The tsar found the ideas and actions of the deputies destructive. “The representatives of the nation, instead of applying themselves to the work of productive legislation, have strayed into spheres beyond their competence and have been making inquiries into the acts of local authorities established by ourselves, and have been making comments on the imperfections of the fundamental laws, which can only be modified by our imperial will,” read the tsar’s manifesto on the dissolution of the Duma. The Ukrainian deputies were able to form a
caucus of forty-seven in the short-lived Second Duma (February–June 1907), where they again raised the banner of Ukrainian autonomy. But the change of electoral legislation accompanying the dissolution of the Second Duma—the tsar found it even less agreeable than the first—favored large landowners and made it difficult to elect Ukrainophile deputies, who were often supported by peasants, to the Third Duma.

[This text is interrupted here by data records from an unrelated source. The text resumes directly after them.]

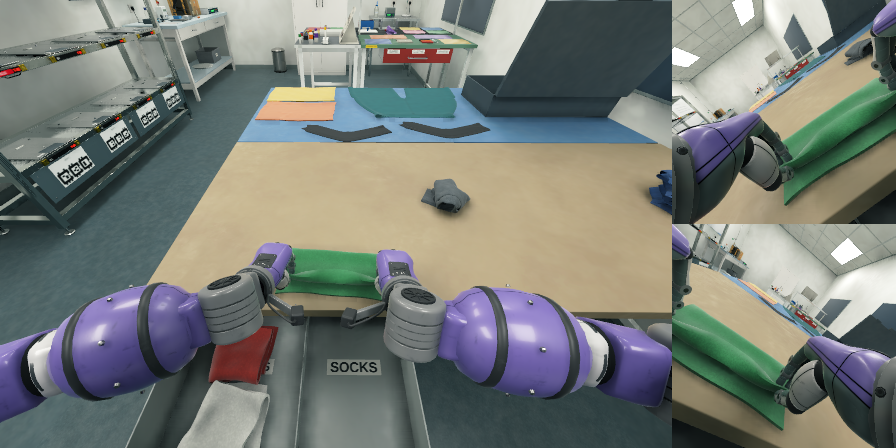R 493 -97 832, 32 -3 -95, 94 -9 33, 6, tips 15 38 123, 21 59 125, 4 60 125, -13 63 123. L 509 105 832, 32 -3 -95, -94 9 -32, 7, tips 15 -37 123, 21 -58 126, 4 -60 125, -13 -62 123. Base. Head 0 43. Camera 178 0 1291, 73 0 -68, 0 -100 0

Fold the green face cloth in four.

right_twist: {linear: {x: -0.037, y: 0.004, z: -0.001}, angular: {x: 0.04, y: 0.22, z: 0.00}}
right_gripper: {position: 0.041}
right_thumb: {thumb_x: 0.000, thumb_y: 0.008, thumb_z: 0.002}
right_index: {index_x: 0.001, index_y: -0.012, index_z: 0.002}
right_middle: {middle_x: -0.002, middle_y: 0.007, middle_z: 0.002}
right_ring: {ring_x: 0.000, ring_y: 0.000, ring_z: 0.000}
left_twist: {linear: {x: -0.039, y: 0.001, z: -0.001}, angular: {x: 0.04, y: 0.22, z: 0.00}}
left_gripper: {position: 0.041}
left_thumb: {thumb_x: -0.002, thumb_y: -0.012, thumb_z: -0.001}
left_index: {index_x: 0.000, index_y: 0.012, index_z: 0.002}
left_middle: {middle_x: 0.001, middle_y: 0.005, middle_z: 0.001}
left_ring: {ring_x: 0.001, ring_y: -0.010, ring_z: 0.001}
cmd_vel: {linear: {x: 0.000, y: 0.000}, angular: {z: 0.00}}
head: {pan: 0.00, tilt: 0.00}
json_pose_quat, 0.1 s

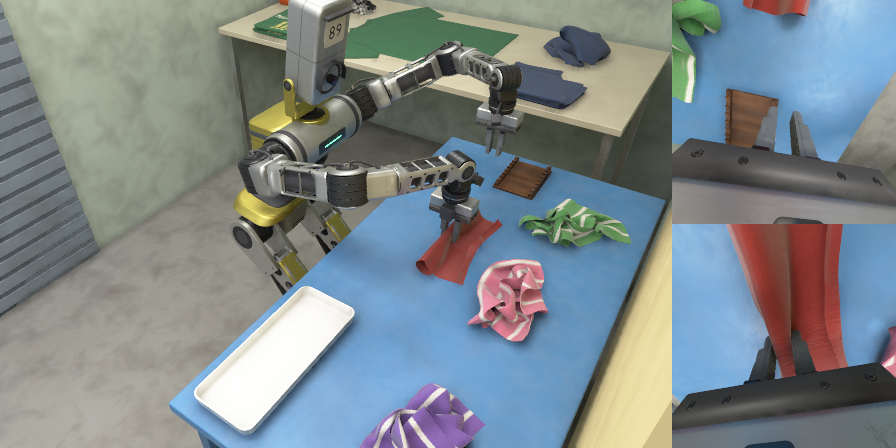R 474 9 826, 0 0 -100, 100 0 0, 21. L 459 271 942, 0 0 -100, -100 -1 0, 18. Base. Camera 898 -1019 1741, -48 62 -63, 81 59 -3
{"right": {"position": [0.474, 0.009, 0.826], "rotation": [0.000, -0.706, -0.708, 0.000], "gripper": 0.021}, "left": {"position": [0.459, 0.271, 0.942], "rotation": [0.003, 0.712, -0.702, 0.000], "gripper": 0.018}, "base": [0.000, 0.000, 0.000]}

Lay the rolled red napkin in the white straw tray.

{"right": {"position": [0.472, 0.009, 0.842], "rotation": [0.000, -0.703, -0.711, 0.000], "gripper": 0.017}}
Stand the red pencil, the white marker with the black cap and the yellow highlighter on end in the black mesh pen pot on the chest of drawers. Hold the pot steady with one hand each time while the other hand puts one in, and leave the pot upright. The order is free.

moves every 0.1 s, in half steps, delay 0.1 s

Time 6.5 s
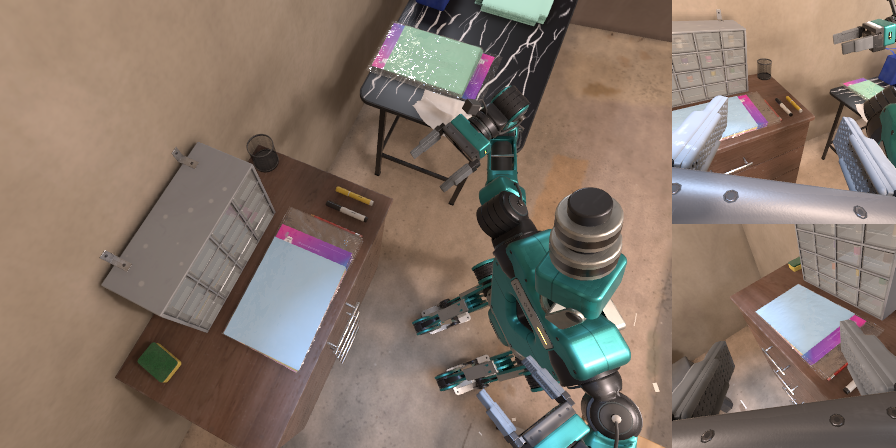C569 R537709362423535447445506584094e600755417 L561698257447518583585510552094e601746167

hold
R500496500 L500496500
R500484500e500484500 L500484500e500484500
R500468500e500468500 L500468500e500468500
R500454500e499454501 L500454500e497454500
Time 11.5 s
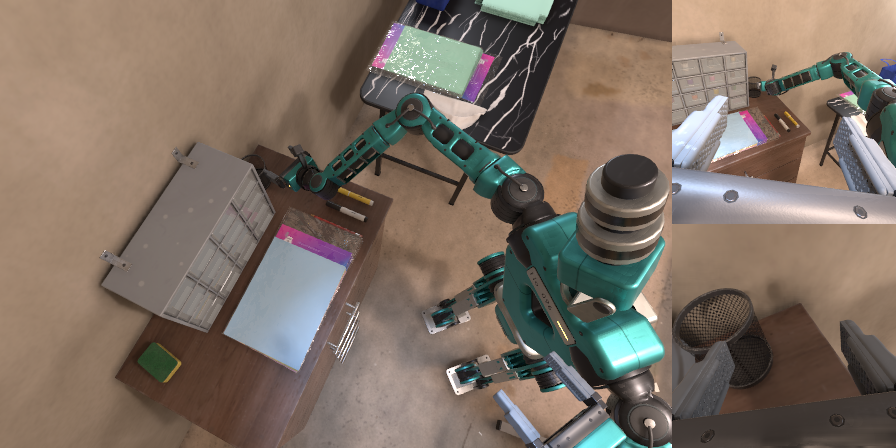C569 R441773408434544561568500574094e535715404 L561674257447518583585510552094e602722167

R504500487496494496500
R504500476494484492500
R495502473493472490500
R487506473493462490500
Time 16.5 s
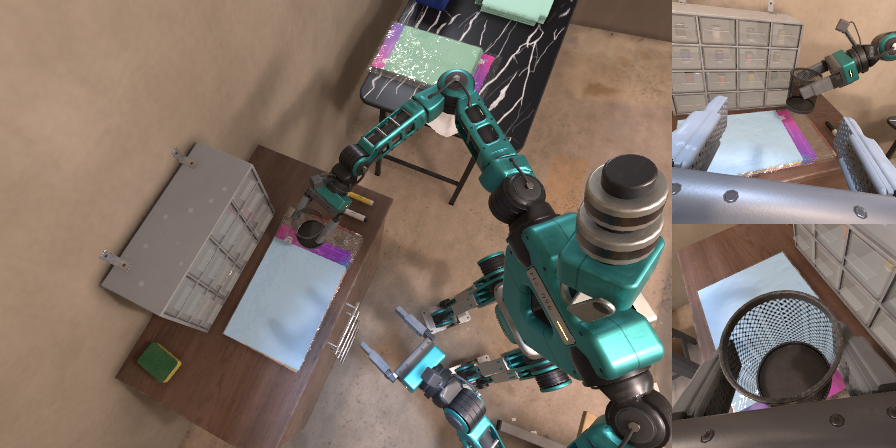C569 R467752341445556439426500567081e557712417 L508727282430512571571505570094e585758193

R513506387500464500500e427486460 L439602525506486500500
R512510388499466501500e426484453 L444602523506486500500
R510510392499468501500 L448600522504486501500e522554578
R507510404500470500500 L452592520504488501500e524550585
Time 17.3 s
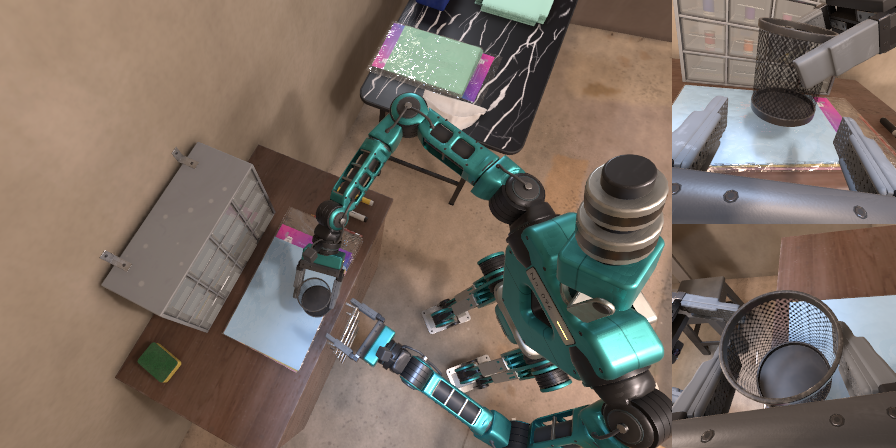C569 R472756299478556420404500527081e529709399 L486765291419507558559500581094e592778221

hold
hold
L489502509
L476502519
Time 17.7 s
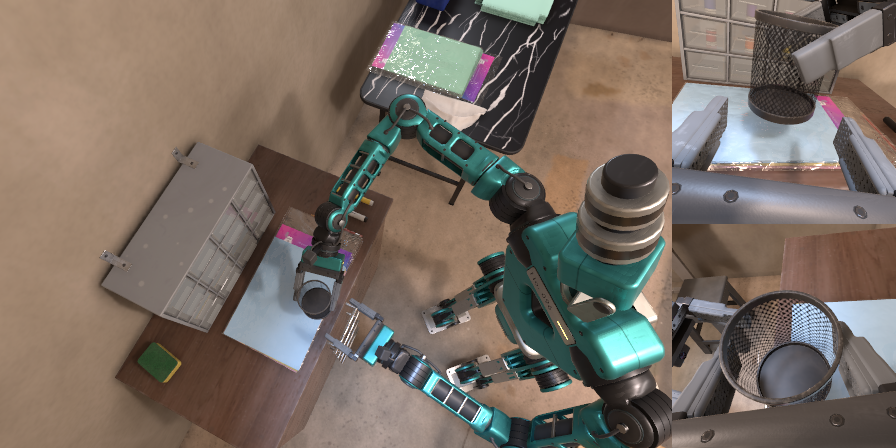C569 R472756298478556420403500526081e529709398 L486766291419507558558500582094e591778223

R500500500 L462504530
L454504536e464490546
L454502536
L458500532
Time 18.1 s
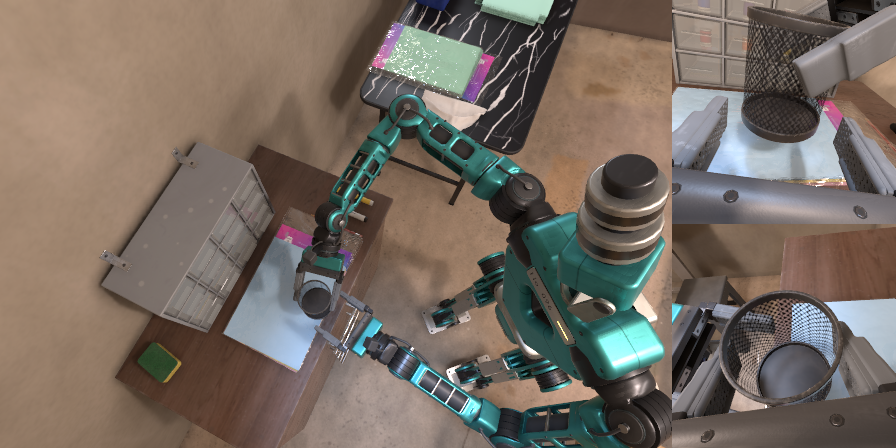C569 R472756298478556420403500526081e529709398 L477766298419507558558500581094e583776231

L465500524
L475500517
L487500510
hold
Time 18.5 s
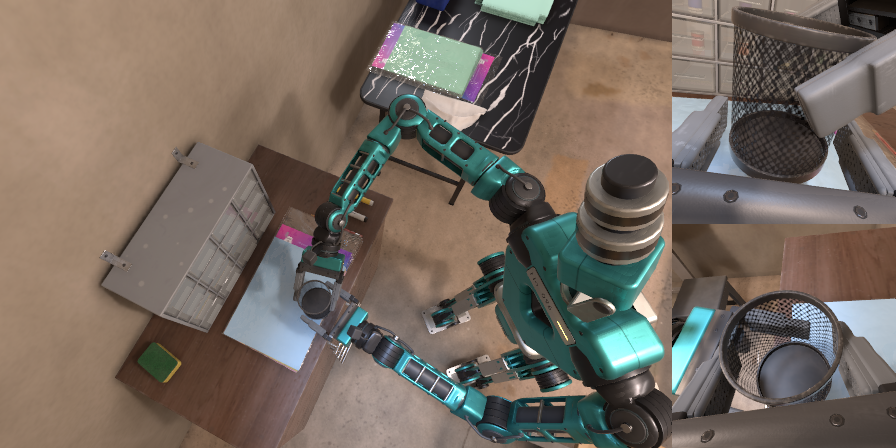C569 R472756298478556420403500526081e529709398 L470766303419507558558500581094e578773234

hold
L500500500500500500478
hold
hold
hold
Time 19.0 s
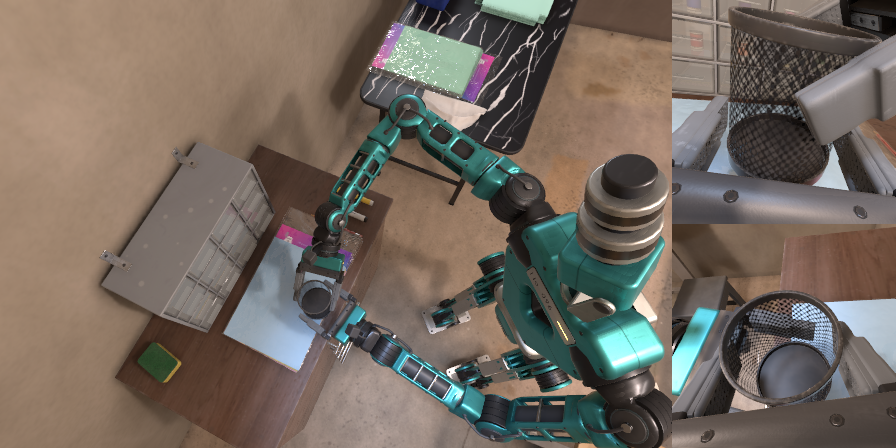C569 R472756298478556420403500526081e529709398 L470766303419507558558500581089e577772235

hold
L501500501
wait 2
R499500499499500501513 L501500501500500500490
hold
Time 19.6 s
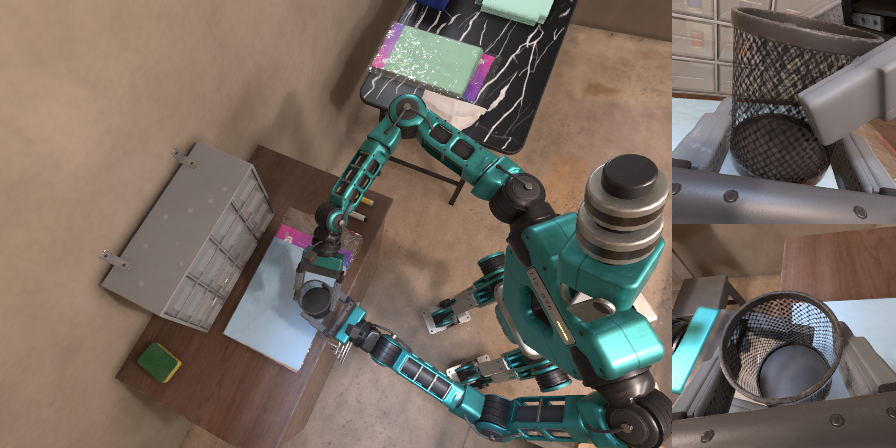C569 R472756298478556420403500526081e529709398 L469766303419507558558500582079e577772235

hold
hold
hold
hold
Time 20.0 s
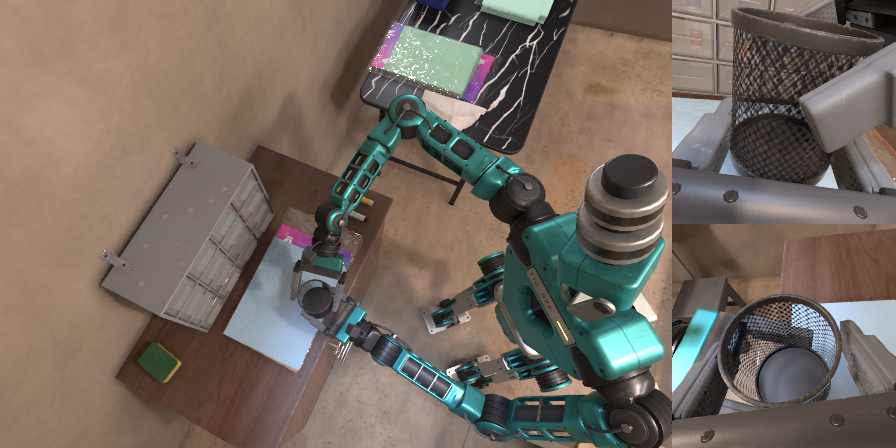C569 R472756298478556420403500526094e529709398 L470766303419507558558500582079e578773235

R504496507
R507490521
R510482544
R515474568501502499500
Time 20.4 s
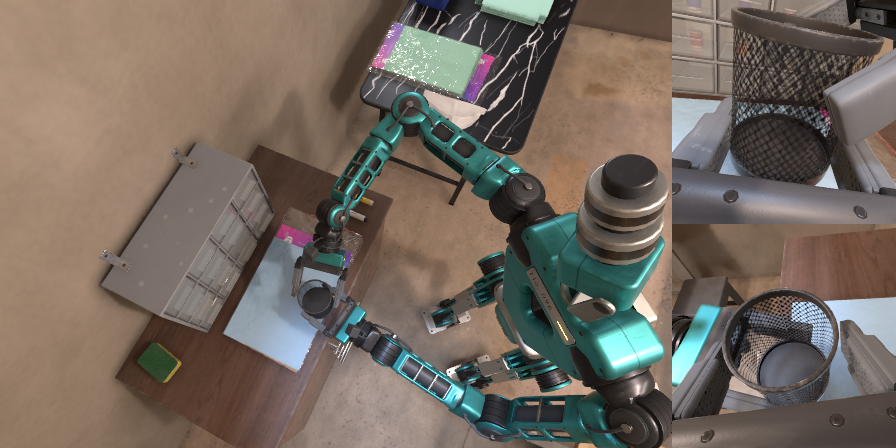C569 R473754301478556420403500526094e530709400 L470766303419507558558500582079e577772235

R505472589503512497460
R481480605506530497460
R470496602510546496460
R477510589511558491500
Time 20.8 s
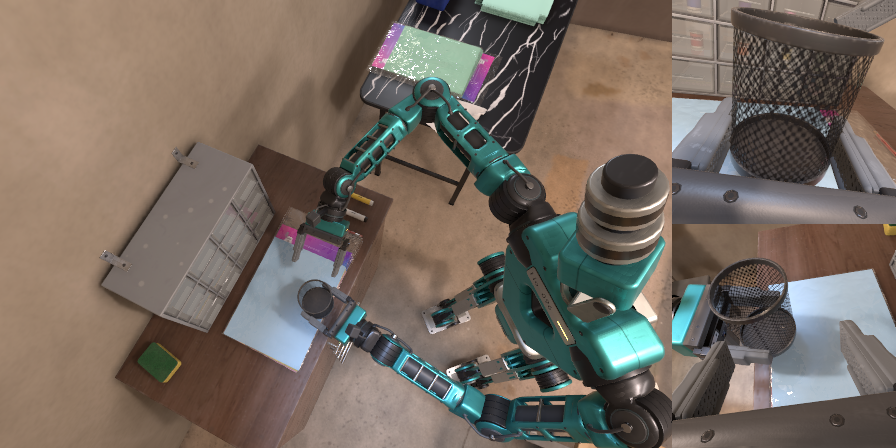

Neither the Third Duma (1907–1912) nor the Fourth (1912–1917) had a Ukrainian caucus. That put an end not only to Ukrainian autonomist plans but also to much more modest attempts to bring the Ukrainian language into the public sphere. In 1908, a Duma majority rejected a proposal to introduce the Ukrainian language into the school system and, in 1909, to allow its use in the courts. The Ukrainophile leaders had no choice but to work with and through the other parties, if not to advance their agenda, then at least to protect the achievements of the revolutionary period. They invested their hopes mainly in the Constitutional Democrats, a party of liberal representatives of the Russian urban intelligentsia.